Polygon search: extremely wide CIs

Postby Granjon » Fri Mar 20, 2015 9:18 am

Hello,

I am running SECR models to estimate the number of chimpanzees in a population from opportunistically collected feacal samples in Uganda in an area of about 50km2. I am trying out different assumptions for D and g0, and while most models worked fine, I find myself with extremely large confidence intervals for g0~h2.
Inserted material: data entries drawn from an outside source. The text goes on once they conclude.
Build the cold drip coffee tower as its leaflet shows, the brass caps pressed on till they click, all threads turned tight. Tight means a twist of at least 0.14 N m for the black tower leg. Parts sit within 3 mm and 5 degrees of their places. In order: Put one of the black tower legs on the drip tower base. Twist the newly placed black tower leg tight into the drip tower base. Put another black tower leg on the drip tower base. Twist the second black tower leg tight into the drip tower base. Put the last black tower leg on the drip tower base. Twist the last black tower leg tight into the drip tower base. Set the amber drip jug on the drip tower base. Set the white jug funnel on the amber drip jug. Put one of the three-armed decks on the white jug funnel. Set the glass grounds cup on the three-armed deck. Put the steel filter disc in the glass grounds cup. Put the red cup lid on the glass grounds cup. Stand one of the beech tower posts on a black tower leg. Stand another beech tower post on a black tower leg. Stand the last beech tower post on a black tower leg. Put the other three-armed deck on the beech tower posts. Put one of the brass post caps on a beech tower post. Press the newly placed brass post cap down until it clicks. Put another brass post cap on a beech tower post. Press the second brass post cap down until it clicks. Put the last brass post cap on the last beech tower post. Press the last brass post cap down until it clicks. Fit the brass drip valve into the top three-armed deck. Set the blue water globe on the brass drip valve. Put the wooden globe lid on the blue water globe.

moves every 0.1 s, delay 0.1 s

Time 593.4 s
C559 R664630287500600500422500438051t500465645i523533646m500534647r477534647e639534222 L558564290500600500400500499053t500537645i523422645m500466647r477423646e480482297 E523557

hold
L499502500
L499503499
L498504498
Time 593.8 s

> Ngogo<-read.capthist('CaptXY full.txt', 'Perimeter.txt', fmt = 'XY', detector = 'polygon')
No errors found :-)

My first, most basic model gives seemingly reasonable results:
>ngogo.full.ECM=secr.fit(Ngogo, trace=FALSE, buffer=5000, method='BFGS')
> predict(ngogo.full.ECM)
link estimate SE.estimate lcl ucl
D log 1.516138e-02 1.899798e-03 1.187119e-02 1.936349e-02
g0 log 2.602691e+00 3.010776e-01 2.076267e+00 3.262586e+00
sigma log 1.589340e+03 1.015496e+02 1.402443e+03 1.801143e+03


But my second models gives very surprising results:

> ngogo.full.TIRM=secr.fit(Ngogo, trace=FALSE, buffer=5000, model=g0~h2, method='BFGS')
> predict(ngogo.full.TIRM)
$`session = Ngogo, h2 = 1`
link estimate SE.estimate lcl ucl
D log 3.204532e-02 0.2385743 6.256999e-04 1.6412057
g0 log 2.884242e-01 681.5110558 1.273612e-04 653.1700477
sigma log 1.531781e+03 98.7854385 1.350079e+03 1737.9380833
pmix logit 6.774748e-01 0.5365195 1.678445e-02 0.9961459

$`session = Ngogo, h2 = 2`
link estimate SE.estimate lcl ucl
D log 3.204532e-02 0.2385743 6.256999e-04 1.6412057
g0 log 3.134584e+00 0.6275551 2.125386e+00 4.6229807
sigma log 1.531781e+03 98.7854385 1.350079e+03 1737.9380833
pmix logit 3.225252e-01 0.5365195 3.854093e-03 0.9832156


I do not have a lot of recaptures in my data file (most individuals were captured 1, 2 or 3 times, and up to 11 for one individual), but most models are working fine. I am especially concerned as I had run that same model=g0~h2 before I corrected a tiny mistake in the data, and the results were perfectly fine. These incredible estimates with g0~h2 happened only after a single line was corrected (one individual captured once ended up being the same as another already captured twice). If anything, that correction should have improved the estimate?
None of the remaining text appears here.